Carpenter grew up in the village of Brockham, Surrey, as the younger of two brothers born to George and Audrey Carpenter. He attended Brockham Village School before finishing his studies at Sondes Place School.

==Career==

Out of school at the age of 16, Carpenter trained as a cartographer. His work involved the surveying for and hand drawing of Ordnance Survey maps. During this time he developed an interest in typography and obtained a job at Monotype.

In 1986, Carpenter designed and developed the font, Calisto MT, an old style serif. The Calisto face is intended to function as both a text and display face.

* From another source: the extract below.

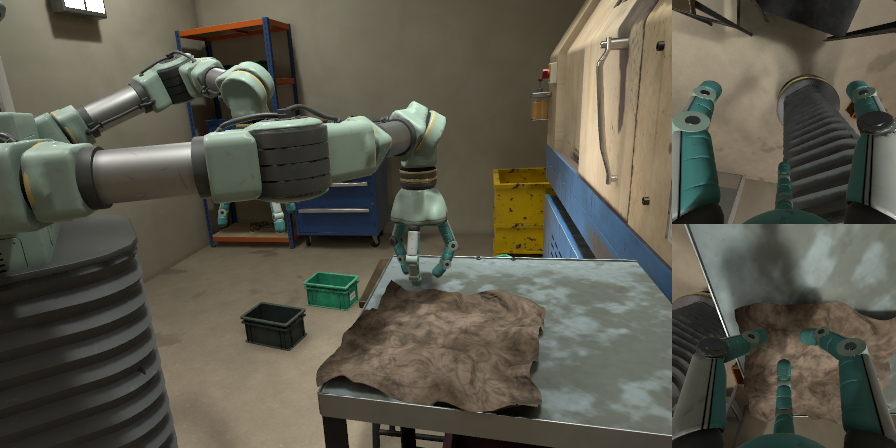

After leaving Monotype in 1992, he worked for a time as a freelance typographer before joining Bruno Maag in his start-up company Dalton Maag.

==Personal life==
In 1979—at a Christmas Eve party in the local Brockham Village Hall—he was introduced to the sister of one of his friends, Julie. After a lengthy engagement he married Julie in 1990; together they moved into a flat in Reigate, before buying a house shortly before their first and only son, Morgan was born in 1992.

==Fonts==
Carpenter has designed the following type fonts: Cantoria (1986), Calisto, Amasis (1992), Dante (1993). He has also designed Aktiv Grotesk, Co, Kings Caslon, Lexia, Plume, Stroudley and Viato as part of his design work for Dalton Maag.